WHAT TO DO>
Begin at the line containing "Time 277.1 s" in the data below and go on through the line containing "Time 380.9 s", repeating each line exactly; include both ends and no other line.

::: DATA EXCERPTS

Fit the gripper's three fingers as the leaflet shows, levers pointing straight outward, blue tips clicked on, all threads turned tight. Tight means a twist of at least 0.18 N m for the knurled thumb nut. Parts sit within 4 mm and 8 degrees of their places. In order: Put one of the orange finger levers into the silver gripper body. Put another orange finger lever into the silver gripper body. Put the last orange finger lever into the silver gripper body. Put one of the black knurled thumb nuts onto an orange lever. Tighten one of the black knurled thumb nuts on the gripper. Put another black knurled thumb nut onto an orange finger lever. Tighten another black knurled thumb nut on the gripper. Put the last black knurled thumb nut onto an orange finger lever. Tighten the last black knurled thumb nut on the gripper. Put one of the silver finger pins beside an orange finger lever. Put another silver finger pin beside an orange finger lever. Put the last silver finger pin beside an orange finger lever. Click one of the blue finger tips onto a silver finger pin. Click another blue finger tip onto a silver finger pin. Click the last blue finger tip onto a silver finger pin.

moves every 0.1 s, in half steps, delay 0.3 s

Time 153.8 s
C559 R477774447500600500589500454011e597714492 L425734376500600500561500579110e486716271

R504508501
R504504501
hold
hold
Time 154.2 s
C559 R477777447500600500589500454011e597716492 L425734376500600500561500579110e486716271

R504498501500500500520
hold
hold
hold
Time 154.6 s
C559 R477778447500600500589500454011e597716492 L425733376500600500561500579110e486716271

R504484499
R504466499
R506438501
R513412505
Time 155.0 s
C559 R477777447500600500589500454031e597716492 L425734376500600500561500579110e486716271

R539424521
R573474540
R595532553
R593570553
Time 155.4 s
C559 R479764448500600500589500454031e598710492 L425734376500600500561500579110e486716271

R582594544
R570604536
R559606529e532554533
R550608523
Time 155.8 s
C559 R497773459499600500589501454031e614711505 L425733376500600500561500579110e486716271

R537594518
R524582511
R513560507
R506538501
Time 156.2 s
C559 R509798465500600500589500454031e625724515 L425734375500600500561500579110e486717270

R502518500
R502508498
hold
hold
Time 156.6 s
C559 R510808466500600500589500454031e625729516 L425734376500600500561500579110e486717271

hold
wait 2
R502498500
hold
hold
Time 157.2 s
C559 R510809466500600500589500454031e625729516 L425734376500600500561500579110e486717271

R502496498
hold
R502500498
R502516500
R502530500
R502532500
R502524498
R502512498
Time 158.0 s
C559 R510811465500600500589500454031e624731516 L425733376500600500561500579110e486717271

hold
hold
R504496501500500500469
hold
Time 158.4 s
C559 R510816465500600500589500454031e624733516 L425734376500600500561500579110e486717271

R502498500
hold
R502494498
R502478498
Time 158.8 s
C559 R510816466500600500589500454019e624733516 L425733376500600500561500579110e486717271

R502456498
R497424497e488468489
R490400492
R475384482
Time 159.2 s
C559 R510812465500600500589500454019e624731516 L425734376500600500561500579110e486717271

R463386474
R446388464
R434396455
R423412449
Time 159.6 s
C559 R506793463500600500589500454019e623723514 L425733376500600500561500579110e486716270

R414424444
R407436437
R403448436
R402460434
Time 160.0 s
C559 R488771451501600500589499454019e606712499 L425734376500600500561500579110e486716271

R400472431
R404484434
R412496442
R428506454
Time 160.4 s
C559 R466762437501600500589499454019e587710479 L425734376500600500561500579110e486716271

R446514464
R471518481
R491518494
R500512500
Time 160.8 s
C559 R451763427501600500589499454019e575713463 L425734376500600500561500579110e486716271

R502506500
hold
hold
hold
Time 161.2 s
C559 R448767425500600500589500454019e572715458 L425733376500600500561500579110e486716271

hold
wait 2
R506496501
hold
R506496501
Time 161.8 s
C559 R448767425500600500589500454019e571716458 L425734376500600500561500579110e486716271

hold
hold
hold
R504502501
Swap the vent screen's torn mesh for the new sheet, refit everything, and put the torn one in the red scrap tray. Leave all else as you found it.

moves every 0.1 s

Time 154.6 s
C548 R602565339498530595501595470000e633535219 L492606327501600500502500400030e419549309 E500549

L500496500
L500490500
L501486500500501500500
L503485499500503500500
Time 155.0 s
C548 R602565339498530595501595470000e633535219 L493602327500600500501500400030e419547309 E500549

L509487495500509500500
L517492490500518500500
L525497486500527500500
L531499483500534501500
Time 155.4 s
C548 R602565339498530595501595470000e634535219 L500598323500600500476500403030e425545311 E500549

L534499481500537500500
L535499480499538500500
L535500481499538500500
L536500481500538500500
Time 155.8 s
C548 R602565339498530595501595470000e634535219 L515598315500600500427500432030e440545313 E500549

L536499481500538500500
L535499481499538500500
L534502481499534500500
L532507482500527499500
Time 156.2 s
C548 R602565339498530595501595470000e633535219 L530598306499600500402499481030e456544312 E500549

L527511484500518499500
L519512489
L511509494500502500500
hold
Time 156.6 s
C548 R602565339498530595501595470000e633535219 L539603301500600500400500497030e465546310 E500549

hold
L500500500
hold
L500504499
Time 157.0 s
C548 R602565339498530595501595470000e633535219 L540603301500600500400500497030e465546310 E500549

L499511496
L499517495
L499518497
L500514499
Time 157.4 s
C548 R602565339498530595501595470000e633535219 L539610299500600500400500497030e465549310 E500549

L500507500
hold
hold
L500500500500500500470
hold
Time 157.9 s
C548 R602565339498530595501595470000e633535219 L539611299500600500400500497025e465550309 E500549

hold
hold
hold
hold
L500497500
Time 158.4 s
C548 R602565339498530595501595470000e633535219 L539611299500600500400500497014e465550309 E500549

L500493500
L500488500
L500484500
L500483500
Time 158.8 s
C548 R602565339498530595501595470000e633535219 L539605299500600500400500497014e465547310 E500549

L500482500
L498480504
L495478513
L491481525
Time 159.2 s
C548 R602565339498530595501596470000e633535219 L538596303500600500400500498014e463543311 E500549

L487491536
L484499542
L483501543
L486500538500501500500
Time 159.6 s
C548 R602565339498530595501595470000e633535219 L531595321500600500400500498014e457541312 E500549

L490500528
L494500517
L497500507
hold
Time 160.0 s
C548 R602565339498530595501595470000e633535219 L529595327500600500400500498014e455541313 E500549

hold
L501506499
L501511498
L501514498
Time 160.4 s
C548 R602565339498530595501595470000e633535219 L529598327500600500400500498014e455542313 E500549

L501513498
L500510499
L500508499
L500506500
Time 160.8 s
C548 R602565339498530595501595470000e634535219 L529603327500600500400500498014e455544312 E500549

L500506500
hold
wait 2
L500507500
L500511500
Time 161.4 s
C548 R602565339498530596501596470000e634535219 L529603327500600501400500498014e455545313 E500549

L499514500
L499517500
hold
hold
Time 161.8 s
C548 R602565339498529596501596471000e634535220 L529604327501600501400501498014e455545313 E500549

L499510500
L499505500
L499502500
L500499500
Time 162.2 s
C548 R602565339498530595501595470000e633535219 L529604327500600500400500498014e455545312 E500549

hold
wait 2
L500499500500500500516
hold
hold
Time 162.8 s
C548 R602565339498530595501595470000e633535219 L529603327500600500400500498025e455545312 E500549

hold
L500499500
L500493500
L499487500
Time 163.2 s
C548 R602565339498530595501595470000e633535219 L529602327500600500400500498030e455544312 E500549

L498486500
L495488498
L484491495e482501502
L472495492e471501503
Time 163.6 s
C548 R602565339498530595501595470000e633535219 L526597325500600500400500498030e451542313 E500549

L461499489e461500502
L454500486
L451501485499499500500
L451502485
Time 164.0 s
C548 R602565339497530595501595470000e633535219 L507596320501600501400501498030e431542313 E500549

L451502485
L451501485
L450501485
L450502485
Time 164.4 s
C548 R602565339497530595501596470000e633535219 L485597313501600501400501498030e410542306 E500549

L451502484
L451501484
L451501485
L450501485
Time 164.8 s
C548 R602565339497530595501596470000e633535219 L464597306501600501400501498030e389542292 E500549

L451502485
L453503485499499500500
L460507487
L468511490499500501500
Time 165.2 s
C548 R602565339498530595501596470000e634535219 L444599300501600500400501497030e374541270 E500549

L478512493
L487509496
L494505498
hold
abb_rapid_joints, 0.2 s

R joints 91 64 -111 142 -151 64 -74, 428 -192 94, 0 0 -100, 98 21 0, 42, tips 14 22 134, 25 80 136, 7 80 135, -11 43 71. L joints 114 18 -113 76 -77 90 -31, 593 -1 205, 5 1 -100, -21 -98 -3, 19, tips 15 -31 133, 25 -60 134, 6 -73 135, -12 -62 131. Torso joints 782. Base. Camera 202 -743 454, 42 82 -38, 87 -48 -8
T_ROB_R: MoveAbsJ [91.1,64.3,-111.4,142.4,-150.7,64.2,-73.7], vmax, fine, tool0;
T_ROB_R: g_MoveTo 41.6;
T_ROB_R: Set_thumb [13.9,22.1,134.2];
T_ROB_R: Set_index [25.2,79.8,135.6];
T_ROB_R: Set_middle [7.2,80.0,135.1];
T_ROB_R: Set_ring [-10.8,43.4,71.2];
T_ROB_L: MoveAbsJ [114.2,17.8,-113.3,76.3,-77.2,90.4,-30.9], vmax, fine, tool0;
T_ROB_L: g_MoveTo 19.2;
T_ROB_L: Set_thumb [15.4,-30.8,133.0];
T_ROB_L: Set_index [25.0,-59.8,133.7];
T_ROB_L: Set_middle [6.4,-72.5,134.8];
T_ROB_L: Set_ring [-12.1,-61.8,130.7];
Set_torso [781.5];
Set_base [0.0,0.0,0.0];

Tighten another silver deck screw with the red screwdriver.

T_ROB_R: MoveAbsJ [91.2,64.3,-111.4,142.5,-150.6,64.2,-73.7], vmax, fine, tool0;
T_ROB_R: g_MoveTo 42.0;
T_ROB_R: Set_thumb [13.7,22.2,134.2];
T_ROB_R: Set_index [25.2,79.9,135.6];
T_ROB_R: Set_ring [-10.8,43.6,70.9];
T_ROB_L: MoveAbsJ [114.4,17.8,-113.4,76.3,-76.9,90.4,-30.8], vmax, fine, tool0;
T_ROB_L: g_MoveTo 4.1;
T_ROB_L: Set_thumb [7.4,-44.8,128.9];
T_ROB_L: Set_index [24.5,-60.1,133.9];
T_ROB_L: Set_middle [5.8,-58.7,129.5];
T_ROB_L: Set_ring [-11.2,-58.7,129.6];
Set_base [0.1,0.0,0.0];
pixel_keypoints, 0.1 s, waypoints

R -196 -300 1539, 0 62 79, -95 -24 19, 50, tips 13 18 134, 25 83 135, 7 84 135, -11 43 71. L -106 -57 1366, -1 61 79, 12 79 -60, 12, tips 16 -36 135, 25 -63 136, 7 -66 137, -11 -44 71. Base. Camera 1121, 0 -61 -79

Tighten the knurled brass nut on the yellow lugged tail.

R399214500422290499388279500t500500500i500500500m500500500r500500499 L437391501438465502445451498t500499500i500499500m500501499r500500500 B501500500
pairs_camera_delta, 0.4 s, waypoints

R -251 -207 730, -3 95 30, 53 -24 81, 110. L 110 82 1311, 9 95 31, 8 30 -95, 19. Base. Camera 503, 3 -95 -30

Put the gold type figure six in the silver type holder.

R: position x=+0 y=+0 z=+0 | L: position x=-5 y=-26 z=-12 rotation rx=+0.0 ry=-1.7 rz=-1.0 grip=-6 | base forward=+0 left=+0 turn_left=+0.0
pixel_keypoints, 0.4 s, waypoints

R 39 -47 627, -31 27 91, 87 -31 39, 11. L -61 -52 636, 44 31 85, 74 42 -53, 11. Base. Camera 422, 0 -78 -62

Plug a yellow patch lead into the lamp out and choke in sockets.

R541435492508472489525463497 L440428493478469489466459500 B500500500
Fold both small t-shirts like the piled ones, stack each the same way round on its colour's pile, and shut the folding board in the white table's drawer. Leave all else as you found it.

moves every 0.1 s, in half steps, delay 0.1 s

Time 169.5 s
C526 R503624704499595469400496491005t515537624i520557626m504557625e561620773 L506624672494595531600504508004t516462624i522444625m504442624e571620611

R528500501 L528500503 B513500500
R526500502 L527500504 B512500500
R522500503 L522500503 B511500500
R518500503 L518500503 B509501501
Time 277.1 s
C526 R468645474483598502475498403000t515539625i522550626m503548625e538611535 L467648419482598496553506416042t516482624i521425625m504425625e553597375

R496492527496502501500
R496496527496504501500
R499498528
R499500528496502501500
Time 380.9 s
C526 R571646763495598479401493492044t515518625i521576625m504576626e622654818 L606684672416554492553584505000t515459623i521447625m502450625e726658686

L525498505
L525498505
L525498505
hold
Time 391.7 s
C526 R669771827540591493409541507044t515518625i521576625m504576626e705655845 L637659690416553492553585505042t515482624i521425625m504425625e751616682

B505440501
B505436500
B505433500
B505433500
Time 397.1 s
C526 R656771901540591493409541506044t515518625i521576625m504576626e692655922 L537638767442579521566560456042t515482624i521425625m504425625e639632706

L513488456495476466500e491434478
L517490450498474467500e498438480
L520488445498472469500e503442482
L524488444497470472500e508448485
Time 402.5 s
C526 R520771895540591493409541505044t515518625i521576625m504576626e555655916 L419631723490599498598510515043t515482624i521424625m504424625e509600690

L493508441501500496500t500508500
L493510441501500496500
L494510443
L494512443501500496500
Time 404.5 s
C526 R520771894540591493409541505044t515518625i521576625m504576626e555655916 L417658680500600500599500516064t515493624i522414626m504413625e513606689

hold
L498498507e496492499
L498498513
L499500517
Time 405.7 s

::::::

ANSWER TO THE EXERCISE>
Time 277.1 s
C526 R468645474483598502475498403000t515539625i522550626m503548625e538611535 L467648419482598496553506416042t516482624i521425625m504425625e553597375

R496492527496502501500
R496496527496504501500
R499498528
R499500528496502501500
Time 380.9 s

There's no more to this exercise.